Broken Pull Request tasks: rerun#
If a Github Pull Request requires that a test goes green before you can
merge, a rerun
of an intermittent failed task will potentially mark
that test as green if it passes the next run.
Broken release tasks: rerun#
If a release task is broken for intermittent or external dependency
reasons, we should rerun
to unblock the rest of the graph. A
retrigger
will spawn new tasks but leave the busted task in place. A
retrigger
that spawns downstreams will fork the entire graph, which
could get extremely messy and break Chain of Trust verification. For
this reason, we have explicitly marked retrigger
as (disabled)
on release tasks; we can still force
these through if desired, but
in general we don’t want to.
Testing scriptworker pools outside of the release: retrigger (force)#
If we deployed a new production scriptworker pool, and if, as is best
practice, our scriptworker tasks are idempotent, we can
retrigger (force)
a previously green release or nightly task.

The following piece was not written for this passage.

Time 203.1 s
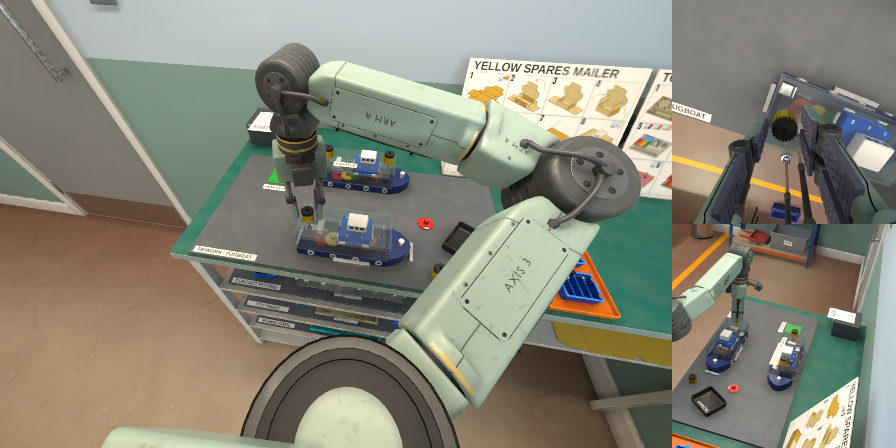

For instance, if we deployed a new signingscript production pool, we can
find a nightly graph from a couple days ago, and
retrigger (disabled)
a nightly signing task, with force: true
,
through action hooks. Because the new task is a) idempotent, b)
CoT-verifiable, and c) doesn’t pollute the output of the previously-run
signing task, we get a new signing task run that leaves the previous
nightly graph CoT-verifiable.
(This is as opposed to rerun (force)
of a nightly or release signing
task. The SHAs of the artifacts of that taskId
will change and no
longer match the SHAs of the artifacts used in downstream tasks; this is
discouraged and could force a build 2 if we do so in an in-flight
release graph.)
Notarization poller timeouts: rerun (force)#
For Apple Notarization, sometimes we have to use a rerun (force)
:
notarization-part-1
submits the build to Apple’s Notarization service correctlynotarization-poller
polls Apple, but that times out.
We have the capability of letting the notarization poller run for 10+
hours until the notarization service is finally ready, but in many
cases, simply resubmitting the build will result in a faster turnaround.

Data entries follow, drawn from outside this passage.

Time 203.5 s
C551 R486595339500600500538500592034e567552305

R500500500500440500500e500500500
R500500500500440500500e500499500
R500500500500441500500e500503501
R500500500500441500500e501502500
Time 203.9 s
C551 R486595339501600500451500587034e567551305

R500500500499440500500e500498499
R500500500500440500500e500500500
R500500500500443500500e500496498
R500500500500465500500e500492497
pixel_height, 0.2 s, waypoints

In this case, rerun (force)
the notarization-part-1
task, then
rerun
the poller task once the part 1 task finishes.
Release tasks with broken dependencies: cancel + rerun#
If a release task fails repeatably, but for some reason shouldn’t
actually block the release (the bustage is somehow expected, and none of
the artifacts are used by downstream tasks), it’s possible to let the
dependent tasks run anyway with a cancel
followed by rerun
,
after making sure all other dependencies completed successfully.
Deadline-exceeded leaf node release tasks#
If a release task has failed and passed its (generally 1 day) deadline, and it’s a leaf node (e.g., not in the middle of a complex release graph) that doesn’t depend on any upstream artifacts from previous relpro phases, and we still want to run it, we can force retrigger via actions.
Warning
If this is in a post-build phase graph (e.g. promote, push, ship), the retrigger won’t know of the existence of the on-push dependencies and will recreate them. This is probably not what you want. You probably want Advanced relpro usage.
Important
The previous broken task will remain, so the graph will remain in a failed or exception state. If the task has downstreams that rely on their output, this can result in a huge mess, and we’re better off either going with a build 2 or resorting to Advanced relpro usage. Only use this approach for leaf nodes that don’t rely on previous phase artifacts, and don’t have downstream dependent tasks that depend on artifacts from the current task, once they’ve passed their deadline.
Go to the task in the taskcluster UI
Make sure you’re logged in, top right
Click the three dots in the lower right
Retrigger (disabled)
and set theforce
flag totrue
. Click on theRetrigger (disabled)
link in the lower right.
This will create an action task that creates a copy of this
deadline-exceeded release task, but with a new taskId
and updated
timestamps.
We would do this if we want the result of the leaf release task. For
example, if we want a mark-as-shipped
task to run to mark the
release as shipped in shipit, or a version bump, or similar.